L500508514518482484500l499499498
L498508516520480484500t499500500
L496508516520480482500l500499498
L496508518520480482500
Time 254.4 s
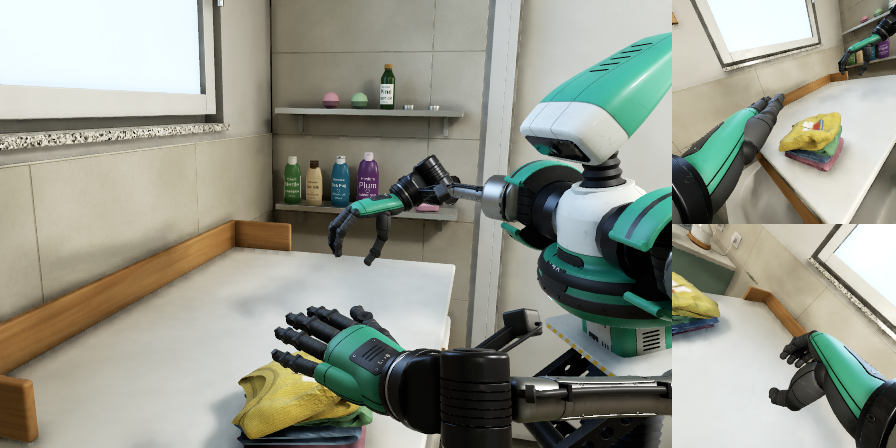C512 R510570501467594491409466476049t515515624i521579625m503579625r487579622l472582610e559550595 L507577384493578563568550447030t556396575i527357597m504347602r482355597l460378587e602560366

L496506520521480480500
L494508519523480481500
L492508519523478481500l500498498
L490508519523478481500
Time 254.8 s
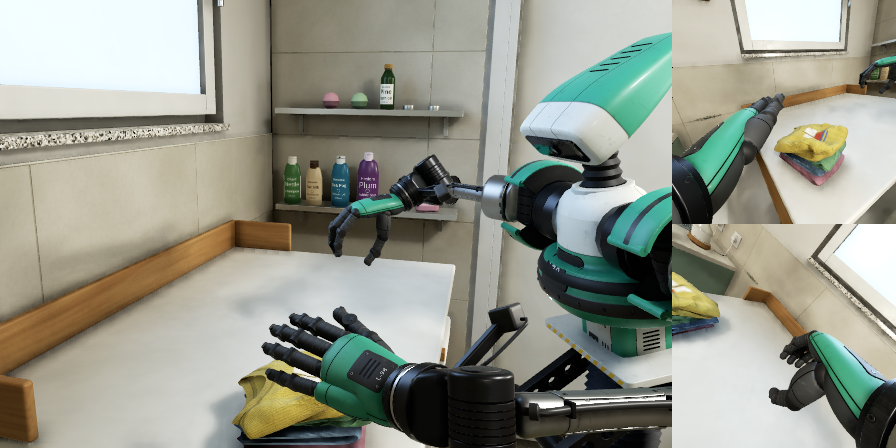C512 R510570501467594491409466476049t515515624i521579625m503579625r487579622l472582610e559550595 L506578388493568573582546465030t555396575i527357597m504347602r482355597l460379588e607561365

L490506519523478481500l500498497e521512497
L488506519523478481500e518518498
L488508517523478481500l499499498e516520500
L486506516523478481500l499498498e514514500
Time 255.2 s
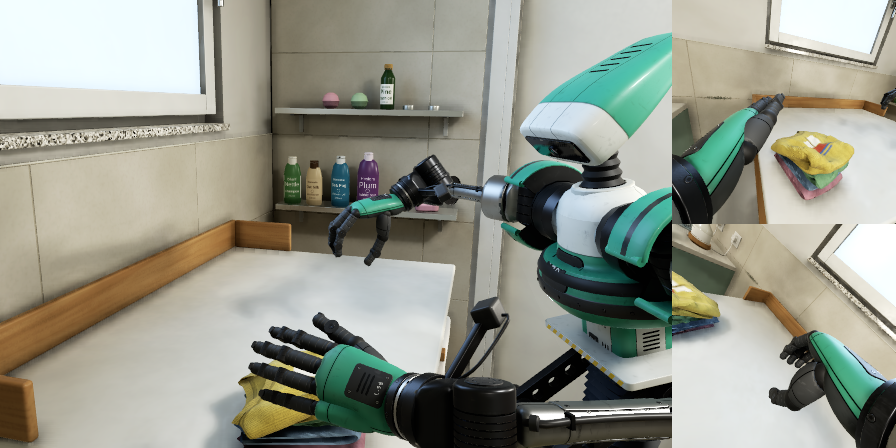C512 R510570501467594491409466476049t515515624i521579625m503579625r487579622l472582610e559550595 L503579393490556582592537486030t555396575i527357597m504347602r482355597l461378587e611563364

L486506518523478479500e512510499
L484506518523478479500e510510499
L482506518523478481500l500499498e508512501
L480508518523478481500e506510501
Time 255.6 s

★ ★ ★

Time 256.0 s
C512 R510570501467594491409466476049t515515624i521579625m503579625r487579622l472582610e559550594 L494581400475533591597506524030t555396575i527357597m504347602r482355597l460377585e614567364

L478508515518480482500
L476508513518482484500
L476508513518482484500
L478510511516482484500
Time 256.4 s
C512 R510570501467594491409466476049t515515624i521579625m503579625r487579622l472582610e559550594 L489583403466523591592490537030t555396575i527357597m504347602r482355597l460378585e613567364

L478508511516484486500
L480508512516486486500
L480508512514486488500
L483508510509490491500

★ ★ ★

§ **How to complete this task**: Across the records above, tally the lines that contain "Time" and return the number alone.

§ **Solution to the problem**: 6